1. Rationale for target identification

Plasma triglycerides are a combination of triglyceride-rich lipoproteins and their remnant lipoprotein particles. Although triglycerides themselves are not considered a crucial risk factor for ASCVD, elevated levels of plasma triglyceride-rich lipoproteins and their remnants have been causally linked to ASCVD and explain important concepts of remnant CVD risks.15,16 Elevated triglyceride levels result in the elevation of very low-density lipoprotein (VLDL) and chylomicron remnants, activating cholesteryl ester transfer protein, and increased levels of small, dense LDL-C. These remnant particles and small, dense LDL-C contribute to cholesterol deposition and the growth of atheromatous plaques.17

ApoCIII is a key regulator of triglyceride-rich lipoprotein metabolism (Fig. 2). It is a potent inhibitor of lipoprotein lipase (LPL), the enzyme responsible for the lipolysis of triglycerides in VLDL and chylomicron particles.
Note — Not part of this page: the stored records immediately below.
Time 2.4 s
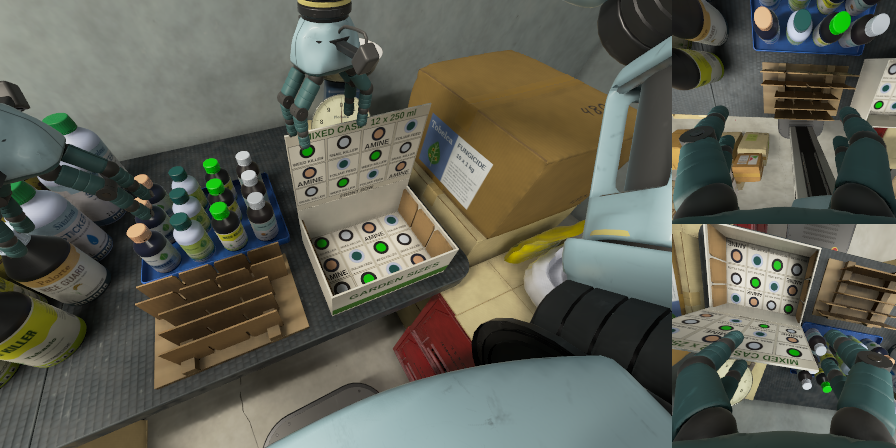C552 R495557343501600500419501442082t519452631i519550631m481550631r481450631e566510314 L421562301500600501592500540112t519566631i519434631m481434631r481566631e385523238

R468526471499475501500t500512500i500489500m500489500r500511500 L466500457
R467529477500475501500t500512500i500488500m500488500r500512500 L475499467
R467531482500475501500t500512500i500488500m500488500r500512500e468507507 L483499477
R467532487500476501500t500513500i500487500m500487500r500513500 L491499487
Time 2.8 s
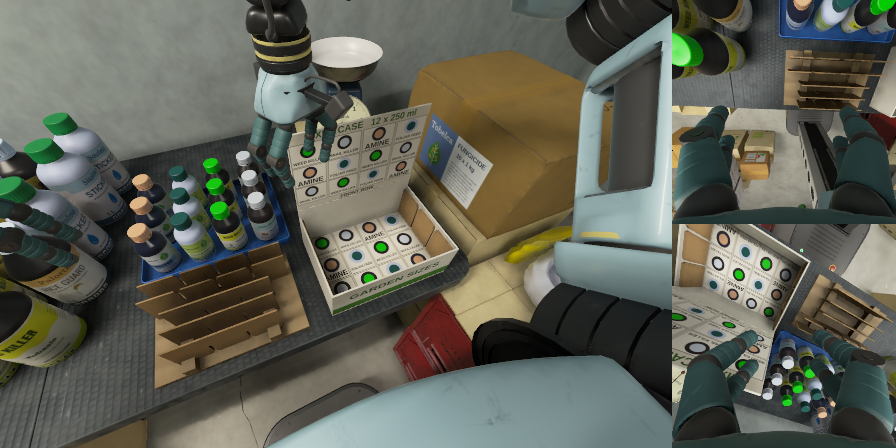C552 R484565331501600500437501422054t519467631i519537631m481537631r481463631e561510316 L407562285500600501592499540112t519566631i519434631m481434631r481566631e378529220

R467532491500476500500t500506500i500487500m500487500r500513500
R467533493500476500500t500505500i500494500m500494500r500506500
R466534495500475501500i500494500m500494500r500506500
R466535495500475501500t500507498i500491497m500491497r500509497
In addition, by LPL-independent pathways, ApoCIII inhibits the hepatic clearance of VLDL and chylomicron remnants.18 High plasma apoCIII levels are associated with an increased risk of coronary heart disease (CHD).19 , 20 In addition, loss-of-function mutations in the APOC3 gene are associated with 40% lower triglyceride levels and a 40% lower risk of CHD than observed in individuals without those mutations.21,22 The cardiovascular benefits of serum triglyceride reduction are not consistent.23 However, considering the contribution of triglyceride-rich lipoproteins to atherosclerosis and the association of loss-of-function mutations in the APOC3 gene with a lower risk of CHD, apoCIII appears to be a promising target in the prevention of ASCVD.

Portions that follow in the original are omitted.